On the first day of orientation at Columbia Business School, our Dean delivered a speech that I am sure is approximately the same speech rattled off at Business Schools around the country.
- Step 1) Inflate the incoming students’ egos: “best and brightest” references abound.
- Step 2) Convince new students that [insert school] has the best resources and network in the world
- Step 3) Pull the two together and end with a charge like “you are the future leaders of business, now go change the world.”

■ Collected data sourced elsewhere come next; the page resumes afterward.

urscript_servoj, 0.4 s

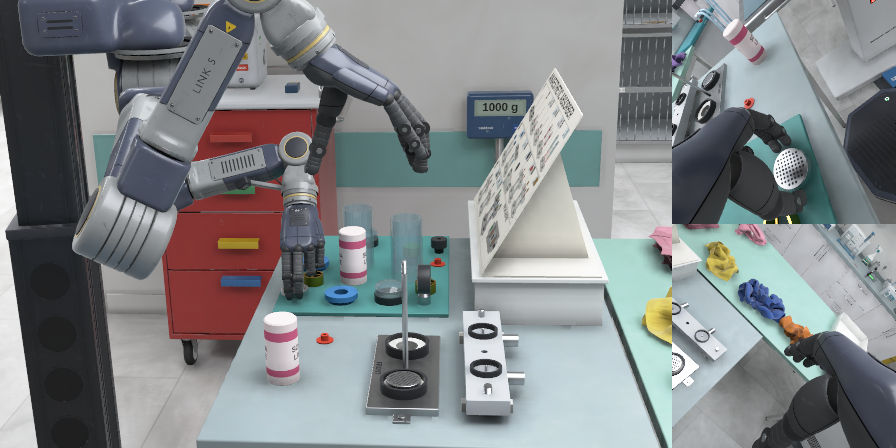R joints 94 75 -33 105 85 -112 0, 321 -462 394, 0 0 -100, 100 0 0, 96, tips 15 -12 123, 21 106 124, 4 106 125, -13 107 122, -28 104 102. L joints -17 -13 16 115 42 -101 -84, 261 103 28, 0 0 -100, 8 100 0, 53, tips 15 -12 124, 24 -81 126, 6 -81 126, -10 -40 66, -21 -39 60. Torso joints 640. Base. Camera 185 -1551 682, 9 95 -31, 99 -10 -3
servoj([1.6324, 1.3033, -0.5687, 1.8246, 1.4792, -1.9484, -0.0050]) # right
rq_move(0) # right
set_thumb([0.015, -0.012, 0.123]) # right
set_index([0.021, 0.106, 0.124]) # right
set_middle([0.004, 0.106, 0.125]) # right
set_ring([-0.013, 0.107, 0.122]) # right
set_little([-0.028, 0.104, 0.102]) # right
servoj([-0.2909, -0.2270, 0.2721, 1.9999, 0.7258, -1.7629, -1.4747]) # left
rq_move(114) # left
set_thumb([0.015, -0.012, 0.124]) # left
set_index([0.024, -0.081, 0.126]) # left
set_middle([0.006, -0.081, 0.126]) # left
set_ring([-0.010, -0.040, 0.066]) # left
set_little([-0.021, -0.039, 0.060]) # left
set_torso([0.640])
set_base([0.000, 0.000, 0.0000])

Perhaps it’s a bit formulaic, but that doesn’t necessarily mean it’s not true. I, like everyone, left a good job that I enjoyed to come to Business School because I saw it as a way to amplify my potential. I didn’t take the time to define “potential,” but if I did I think it would’ve been some combination of skills, status, salary, and this nebulous idea of making the world a better place. So walking out of that auditorium, I felt more assured in my decision to leave the working world for a two year detour in b-school. A mere $200k and two years of foregone salary is a pretty small investment to change the world, right?
All you have to do from there is figure out how exactly you want to change the world. The task seems a little less daunting because of the certainty with which it was presented in orientation, but then things start happening really fast. You’re whisked away to a few accounting classes: debits on the left, credits on the right…got it, brush up on the basics of stats then tell yourself you will hire an analyst to do the complex stuff, then you try to find the bottleneck in cranberry production, and suddenly you look up and realize that all your classmates are wearing suits to class…which can only mean one thing: it’s already recruiting season. In the weeks or months before you start recruiting, it is a near certainty that you didn’t take advantage of all the resources you wanted to, didn’t explore all the different industries or have all the coffee chats you wanted to, and now you have to make the biggest decision of your first year: where should I intern?

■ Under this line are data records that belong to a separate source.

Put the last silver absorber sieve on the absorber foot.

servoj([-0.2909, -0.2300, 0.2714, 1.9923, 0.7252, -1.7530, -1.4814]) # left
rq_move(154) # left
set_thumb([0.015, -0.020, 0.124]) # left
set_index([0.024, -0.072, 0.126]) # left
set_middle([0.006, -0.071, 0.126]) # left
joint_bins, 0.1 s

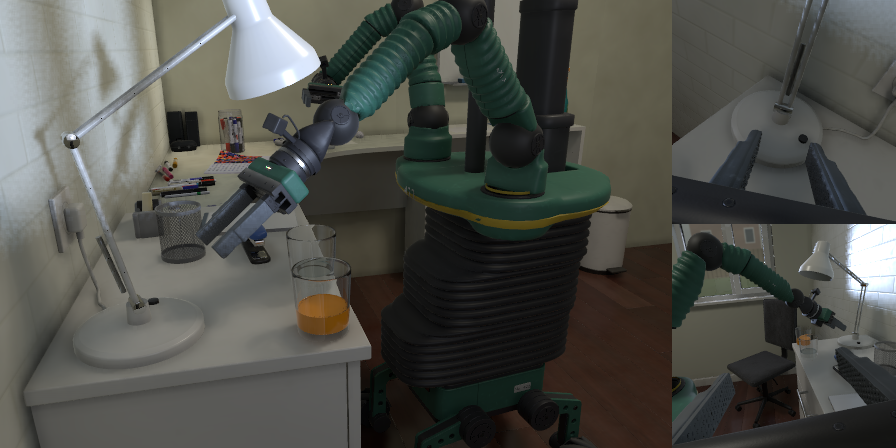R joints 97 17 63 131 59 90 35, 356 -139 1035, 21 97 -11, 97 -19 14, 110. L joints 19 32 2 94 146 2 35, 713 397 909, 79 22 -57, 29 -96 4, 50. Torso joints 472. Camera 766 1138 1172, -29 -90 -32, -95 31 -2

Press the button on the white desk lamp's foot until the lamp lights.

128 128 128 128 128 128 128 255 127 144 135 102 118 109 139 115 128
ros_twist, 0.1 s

I can’t speak for everyone, but here was my thought process for choosing my internship, and my experience at Inspiring Capital. I came from a pretty traditional finance background. My main goal for the summer was to branch out from finance and find a job that allowed me to apply and further develop the tactical business skills I had been learning. As I began to look at different options, the aforementioned nebulous feeling of wanting to make the world a better place became more prominent. Ultimately I accepted an offer with Inspiring Capital; I really liked their pitch: aligning business professionals and high-potential, purpose-driven organizations. Sounded great on paper, but because your one summer internship is such a scarce resource, I had a lot of questions: I don’t have any social impact experience, can I really get a good feel for the sector in 10 weeks? Will I actually get to work on high-level business problems? And, will my experience this summer help me practically and translate into a good story to get a full-time job?
After completing the summer at Inspiring Capital, I feel quite comfortable answering “yes” to all of those questions. In our cohort of 10 MBAs and 7 Undergrads, we had a wide-range of experience in the social sector. Some people had worked at nonprofits, some had started nonprofits, and some, like me, just had an interest in the sector. Over the course of the summer, we heard from dozens of speakers, ranging from social enterprise entrepreneurs, to impact investors, to Directors of nonprofits. Through the summer, we got a pretty holistic view of the sector, and you start piecing together trends and better understanding the nuances of problems that continue to pop up like scalability, impact measurement, and sustainability.
As for my actual project, I, along with my undergrad partner Marissa, worked with GSMA, a nonprofit representing the interests of about 800 mobile operators globally. One of GSMA’s goals is to ensure that everyone in developing markets has access to mobile phones and to understand how people’s lives can be improved through that access. My project was to help GSMA think about how to better engage mobile operators and local entrepreneurs in Africa, Asia, and the Middle East to build a global innovation network. This seemed like, and was, a huge undertaking, but it was also really valuable experience. I wasn’t a spectator/PowerPoint-formatter on a project, I was the one talking to the client, driving the project forward, and executing the vision. Over the course of the summer I found myself at pitch nights for startups in Silicon Valley, on calls with entrepreneurs and CEOs in Korea, Kenya, and Ghana, discussing the funding landscape with VCs in China and the UAE, and ultimately in London delivering our results to GSMA leadership. It was a really fun experience to be a small part of GSMA’s expansion into the innovation ecosystem in various emerging markets…be on the lookout for accelerators, incubators, meetups, and VC funds from GSMA soon!
The line between traditional business and the impact sector is blurring as consumers, employees, and investors demand more from companies, while nonprofits and impact-first investors are placing greater focus on using funds efficiently and financial sustainability. I’m generally not much help when people ask me whether they should do “social impact” internships, but I do know that I certainly don’t felt like I sacrificed a chance to gain real business experience by joining Inspiring Capital. As for the challenge to go change the world…the world will inevitably change an unimaginable amount over the course of our careers, but I think my Business School experience, in large part because of Inspiring Capital, has prepared me to be a more thoughtful observer of that change and hopefully a more active participant.